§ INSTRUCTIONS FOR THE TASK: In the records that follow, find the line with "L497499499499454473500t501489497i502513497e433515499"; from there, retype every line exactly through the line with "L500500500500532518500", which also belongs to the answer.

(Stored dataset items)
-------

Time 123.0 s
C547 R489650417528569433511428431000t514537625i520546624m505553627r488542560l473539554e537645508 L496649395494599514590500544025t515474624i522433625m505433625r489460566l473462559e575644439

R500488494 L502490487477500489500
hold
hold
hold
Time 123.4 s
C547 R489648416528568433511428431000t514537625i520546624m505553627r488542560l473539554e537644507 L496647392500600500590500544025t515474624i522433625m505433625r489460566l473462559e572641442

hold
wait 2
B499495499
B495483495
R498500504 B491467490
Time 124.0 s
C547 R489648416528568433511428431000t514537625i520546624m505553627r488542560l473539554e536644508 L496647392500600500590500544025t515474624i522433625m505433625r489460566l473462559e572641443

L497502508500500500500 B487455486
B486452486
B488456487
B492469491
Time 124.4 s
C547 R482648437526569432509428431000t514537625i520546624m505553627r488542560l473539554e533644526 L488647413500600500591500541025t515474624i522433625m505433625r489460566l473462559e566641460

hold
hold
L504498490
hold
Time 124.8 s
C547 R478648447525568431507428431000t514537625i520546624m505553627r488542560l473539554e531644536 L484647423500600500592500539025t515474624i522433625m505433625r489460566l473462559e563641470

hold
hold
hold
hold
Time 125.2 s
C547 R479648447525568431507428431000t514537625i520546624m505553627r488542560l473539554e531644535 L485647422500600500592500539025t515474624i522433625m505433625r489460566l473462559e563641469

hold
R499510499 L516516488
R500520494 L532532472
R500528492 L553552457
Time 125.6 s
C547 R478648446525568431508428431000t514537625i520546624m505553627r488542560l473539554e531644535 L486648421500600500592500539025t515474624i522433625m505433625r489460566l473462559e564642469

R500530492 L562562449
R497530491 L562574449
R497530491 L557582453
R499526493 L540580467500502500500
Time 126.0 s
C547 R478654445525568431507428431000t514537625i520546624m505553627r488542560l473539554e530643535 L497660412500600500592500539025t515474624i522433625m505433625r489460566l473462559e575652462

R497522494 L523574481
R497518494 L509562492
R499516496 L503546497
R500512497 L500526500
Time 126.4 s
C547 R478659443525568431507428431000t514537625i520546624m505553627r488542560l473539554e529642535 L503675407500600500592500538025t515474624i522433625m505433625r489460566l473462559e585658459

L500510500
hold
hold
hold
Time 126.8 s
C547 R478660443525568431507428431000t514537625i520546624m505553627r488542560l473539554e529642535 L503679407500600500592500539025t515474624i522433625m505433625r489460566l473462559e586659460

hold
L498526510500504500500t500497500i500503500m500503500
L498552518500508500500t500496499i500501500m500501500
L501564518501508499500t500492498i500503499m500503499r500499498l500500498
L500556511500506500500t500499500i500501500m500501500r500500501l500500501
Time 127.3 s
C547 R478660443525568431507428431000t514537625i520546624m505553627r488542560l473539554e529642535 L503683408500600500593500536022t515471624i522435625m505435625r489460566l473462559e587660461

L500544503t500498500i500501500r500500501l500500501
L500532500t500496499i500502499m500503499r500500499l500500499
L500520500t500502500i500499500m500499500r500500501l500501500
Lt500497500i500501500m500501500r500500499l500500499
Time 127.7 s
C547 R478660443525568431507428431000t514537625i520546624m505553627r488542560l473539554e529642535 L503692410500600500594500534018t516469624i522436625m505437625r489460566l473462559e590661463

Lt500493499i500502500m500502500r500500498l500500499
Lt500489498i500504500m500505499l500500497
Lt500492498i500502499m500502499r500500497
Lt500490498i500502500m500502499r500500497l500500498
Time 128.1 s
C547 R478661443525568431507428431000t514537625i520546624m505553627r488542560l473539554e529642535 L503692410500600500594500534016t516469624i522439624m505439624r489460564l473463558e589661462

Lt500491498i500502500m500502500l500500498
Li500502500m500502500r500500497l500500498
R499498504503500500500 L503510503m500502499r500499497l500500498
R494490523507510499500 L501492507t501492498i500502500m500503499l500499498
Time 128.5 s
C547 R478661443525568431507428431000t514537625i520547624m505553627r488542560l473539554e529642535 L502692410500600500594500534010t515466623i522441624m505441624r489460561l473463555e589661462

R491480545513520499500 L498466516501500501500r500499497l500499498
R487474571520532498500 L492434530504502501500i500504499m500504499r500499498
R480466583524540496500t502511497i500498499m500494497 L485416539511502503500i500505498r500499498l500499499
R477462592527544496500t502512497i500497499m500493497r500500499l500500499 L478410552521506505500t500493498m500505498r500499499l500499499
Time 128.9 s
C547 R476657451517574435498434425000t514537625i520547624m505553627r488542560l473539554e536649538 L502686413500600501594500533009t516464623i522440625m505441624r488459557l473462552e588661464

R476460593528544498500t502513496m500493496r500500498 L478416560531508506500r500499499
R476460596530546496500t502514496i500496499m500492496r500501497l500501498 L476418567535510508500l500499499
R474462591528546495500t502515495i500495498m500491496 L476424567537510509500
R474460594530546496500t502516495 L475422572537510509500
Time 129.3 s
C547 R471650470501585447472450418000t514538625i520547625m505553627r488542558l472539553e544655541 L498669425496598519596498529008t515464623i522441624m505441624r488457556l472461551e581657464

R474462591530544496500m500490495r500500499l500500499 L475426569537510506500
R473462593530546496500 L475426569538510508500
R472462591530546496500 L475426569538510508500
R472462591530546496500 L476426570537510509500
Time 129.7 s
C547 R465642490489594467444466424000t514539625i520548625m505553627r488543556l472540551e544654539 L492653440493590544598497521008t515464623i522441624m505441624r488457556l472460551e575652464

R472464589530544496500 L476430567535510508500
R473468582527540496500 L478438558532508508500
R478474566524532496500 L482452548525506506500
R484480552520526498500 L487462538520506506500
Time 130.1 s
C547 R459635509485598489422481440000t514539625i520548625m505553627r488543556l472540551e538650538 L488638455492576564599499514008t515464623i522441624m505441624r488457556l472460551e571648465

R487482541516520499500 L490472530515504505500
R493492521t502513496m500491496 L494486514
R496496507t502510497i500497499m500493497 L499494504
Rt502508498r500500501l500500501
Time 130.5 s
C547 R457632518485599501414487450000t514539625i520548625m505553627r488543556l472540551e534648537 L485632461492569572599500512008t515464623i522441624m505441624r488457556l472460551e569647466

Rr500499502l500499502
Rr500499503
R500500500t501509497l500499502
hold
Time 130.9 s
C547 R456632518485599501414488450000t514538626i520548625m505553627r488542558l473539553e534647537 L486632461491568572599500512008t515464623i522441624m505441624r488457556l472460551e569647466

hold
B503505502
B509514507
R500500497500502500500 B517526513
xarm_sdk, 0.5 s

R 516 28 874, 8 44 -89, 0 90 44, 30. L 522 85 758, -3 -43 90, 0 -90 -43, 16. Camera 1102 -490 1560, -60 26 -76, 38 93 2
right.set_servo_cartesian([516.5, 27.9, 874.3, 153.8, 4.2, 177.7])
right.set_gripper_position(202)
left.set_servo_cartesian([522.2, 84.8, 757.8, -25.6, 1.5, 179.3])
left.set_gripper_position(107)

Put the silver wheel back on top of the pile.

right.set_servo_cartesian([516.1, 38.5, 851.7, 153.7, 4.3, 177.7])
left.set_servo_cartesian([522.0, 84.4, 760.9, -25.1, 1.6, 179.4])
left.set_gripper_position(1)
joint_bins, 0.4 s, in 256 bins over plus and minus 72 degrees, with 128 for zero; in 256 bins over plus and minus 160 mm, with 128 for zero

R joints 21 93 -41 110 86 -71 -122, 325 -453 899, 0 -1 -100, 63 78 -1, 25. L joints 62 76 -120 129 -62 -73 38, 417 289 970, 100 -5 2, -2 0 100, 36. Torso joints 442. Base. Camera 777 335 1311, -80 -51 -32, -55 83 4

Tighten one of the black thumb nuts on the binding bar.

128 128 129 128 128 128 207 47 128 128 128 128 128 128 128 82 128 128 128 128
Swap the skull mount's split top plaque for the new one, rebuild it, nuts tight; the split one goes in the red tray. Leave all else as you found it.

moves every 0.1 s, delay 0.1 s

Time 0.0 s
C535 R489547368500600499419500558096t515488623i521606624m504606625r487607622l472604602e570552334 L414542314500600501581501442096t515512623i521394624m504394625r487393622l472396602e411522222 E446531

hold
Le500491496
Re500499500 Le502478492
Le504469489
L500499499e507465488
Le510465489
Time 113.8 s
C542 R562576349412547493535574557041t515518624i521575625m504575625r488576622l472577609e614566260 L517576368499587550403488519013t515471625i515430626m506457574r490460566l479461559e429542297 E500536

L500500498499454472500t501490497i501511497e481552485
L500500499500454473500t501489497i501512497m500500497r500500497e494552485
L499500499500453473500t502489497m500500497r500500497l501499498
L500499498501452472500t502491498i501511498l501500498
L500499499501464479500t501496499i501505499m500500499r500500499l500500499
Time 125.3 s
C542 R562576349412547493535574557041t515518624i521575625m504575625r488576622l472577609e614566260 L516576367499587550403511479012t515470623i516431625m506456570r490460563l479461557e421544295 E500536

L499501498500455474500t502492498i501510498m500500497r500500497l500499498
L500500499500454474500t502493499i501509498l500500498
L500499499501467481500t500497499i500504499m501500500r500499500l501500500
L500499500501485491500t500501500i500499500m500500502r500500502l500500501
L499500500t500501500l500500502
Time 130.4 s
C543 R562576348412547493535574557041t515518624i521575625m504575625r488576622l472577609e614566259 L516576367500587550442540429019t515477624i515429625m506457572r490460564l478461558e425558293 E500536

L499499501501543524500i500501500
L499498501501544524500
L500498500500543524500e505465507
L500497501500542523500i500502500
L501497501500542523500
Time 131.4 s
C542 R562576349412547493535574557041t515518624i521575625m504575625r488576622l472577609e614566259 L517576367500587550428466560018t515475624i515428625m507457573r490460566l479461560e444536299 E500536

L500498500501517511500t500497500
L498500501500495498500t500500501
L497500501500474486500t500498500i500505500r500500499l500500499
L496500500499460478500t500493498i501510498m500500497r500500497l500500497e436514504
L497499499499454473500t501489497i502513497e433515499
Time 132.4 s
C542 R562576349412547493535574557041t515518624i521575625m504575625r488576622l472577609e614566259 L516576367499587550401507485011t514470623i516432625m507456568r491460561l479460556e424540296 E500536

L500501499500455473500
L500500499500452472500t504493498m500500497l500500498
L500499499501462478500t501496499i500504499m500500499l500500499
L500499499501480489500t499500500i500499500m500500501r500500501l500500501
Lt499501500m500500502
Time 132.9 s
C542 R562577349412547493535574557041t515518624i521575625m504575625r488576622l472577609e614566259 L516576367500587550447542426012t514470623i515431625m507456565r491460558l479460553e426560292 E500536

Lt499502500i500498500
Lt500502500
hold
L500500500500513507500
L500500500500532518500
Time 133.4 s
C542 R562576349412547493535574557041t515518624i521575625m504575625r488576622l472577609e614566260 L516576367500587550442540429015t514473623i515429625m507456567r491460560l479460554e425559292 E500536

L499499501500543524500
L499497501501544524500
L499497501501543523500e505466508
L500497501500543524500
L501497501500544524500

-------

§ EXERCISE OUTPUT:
L497499499499454473500t501489497i502513497e433515499
Time 132.4 s
C542 R562576349412547493535574557041t515518624i521575625m504575625r488576622l472577609e614566259 L516576367499587550401507485011t514470623i516432625m507456568r491460561l479460556e424540296 E500536

L500501499500455473500
L500500499500452472500t504493498m500500497l500500498
L500499499501462478500t501496499i500504499m500500499l500500499
L500499499501480489500t499500500i500499500m500500501r500500501l500500501
Lt499501500m500500502
Time 132.9 s
C542 R562577349412547493535574557041t515518624i521575625m504575625r488576622l472577609e614566259 L516576367500587550447542426012t514470623i515431625m507456565r491460558l479460553e426560292 E500536

Lt499502500i500498500
Lt500502500
hold
L500500500500513507500
L500500500500532518500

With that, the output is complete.